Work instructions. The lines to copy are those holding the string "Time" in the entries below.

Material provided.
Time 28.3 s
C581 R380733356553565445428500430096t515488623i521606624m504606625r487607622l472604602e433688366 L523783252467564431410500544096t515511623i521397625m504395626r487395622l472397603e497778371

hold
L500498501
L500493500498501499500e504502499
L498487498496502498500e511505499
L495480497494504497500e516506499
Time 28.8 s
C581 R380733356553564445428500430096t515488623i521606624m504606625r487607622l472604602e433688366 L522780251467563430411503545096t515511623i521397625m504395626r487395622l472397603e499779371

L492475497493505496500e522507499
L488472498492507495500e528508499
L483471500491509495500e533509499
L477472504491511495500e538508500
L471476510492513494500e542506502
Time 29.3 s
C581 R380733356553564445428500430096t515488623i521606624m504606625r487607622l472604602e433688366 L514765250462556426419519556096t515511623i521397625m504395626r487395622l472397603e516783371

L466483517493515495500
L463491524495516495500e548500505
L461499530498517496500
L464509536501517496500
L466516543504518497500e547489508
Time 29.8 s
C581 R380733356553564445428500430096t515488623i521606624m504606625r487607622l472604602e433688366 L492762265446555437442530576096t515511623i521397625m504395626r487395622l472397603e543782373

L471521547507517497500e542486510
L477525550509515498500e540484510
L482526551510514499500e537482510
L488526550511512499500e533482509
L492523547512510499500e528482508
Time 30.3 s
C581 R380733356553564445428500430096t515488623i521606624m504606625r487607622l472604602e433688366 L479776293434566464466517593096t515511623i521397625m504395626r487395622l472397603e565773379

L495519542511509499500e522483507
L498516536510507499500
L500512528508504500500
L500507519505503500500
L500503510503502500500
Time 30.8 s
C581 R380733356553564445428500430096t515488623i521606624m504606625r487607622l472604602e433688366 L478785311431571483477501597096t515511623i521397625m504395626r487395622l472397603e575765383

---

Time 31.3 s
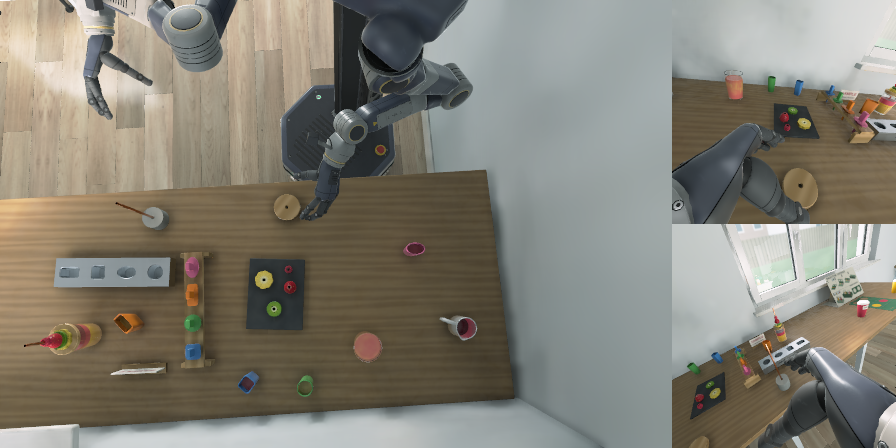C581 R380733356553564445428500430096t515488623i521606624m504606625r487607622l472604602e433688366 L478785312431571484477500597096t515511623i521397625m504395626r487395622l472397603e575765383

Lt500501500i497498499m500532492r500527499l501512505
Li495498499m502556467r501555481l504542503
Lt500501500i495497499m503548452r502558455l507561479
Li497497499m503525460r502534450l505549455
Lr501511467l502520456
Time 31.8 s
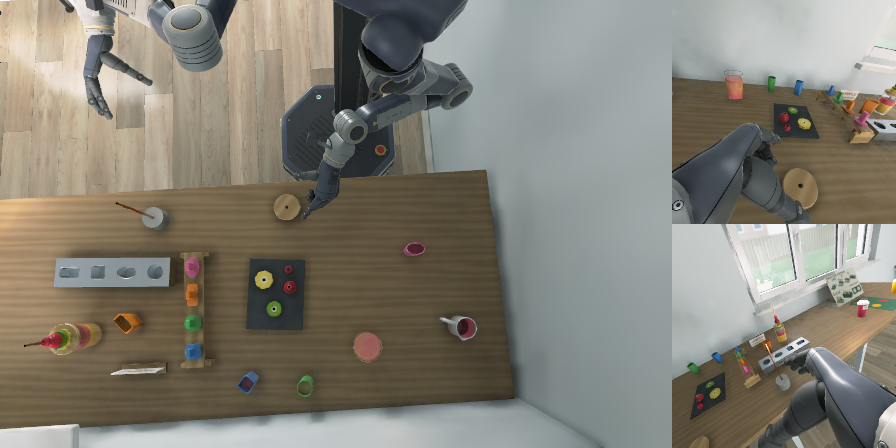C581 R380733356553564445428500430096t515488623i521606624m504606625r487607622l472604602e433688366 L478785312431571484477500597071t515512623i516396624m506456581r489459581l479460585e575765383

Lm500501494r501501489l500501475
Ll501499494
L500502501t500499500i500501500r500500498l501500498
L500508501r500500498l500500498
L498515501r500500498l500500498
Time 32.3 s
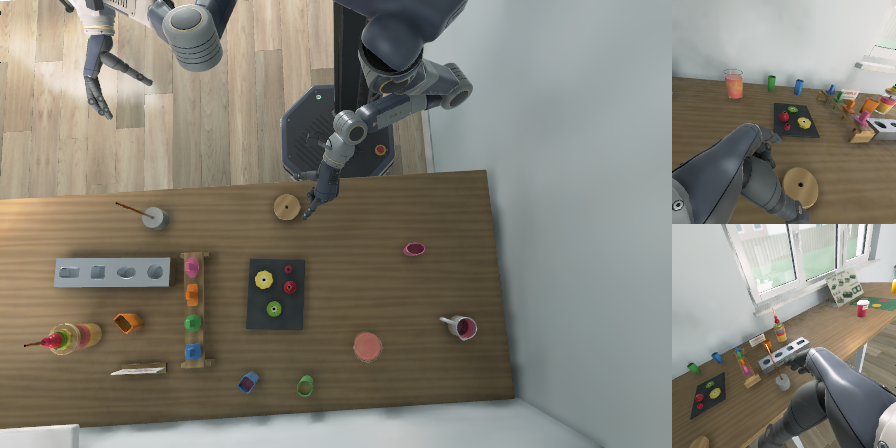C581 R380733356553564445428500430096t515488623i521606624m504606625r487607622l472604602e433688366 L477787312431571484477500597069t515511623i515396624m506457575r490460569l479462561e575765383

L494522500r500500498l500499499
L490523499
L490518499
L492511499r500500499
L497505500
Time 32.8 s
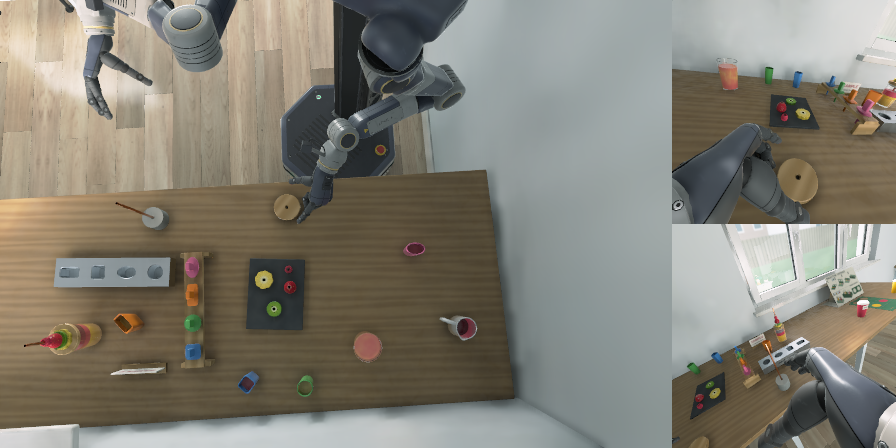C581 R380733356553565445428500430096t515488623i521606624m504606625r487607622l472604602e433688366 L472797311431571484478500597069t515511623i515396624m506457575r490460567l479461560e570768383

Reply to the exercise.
Time 28.3 s
Time 28.8 s
Time 29.3 s
Time 29.8 s
Time 30.3 s
Time 30.8 s
Time 31.3 s
Time 31.8 s
Time 32.3 s
Time 32.8 s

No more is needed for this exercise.